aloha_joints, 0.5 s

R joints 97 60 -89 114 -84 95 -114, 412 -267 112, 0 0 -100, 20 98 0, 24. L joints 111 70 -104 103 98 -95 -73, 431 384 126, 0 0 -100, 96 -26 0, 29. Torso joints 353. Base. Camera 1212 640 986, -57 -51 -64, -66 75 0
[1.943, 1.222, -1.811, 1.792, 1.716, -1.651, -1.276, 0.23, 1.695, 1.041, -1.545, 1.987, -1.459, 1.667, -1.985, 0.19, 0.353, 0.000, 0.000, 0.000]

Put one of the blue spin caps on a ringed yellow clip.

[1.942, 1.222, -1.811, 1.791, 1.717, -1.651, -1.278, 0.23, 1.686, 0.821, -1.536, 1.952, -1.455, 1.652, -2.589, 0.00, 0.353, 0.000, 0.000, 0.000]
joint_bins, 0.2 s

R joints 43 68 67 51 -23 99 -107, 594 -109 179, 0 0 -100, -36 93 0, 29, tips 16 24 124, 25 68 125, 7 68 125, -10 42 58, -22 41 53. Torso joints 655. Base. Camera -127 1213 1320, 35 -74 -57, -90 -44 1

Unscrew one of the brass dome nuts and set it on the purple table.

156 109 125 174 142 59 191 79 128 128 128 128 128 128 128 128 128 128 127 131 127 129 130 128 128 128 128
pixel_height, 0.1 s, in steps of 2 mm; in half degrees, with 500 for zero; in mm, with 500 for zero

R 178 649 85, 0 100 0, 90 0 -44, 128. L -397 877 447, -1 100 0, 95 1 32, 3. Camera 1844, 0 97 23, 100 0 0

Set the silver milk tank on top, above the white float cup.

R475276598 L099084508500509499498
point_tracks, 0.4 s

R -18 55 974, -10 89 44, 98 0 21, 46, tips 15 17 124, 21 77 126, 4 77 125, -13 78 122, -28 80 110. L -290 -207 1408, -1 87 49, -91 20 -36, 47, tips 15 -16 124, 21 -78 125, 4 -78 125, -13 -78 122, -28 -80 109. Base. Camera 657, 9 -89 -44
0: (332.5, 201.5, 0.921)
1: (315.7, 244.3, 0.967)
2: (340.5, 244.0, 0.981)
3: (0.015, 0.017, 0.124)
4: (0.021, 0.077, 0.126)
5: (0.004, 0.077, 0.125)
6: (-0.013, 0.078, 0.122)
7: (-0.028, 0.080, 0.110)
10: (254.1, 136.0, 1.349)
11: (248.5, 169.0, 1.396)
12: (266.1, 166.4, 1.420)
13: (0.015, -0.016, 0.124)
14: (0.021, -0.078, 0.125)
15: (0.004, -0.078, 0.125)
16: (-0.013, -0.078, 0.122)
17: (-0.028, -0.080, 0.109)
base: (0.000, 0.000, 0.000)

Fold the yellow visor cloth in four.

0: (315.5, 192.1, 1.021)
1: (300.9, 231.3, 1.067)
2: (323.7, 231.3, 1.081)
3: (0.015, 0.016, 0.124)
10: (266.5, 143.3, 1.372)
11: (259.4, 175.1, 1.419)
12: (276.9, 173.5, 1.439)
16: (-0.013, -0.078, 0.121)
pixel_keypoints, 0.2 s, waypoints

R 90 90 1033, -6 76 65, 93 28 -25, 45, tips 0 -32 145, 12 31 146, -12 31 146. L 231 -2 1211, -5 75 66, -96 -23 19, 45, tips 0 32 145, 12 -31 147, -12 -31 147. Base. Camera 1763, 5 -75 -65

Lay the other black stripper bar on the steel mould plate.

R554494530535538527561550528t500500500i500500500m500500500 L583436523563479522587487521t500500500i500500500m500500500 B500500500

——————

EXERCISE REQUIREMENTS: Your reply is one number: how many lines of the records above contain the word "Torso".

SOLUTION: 2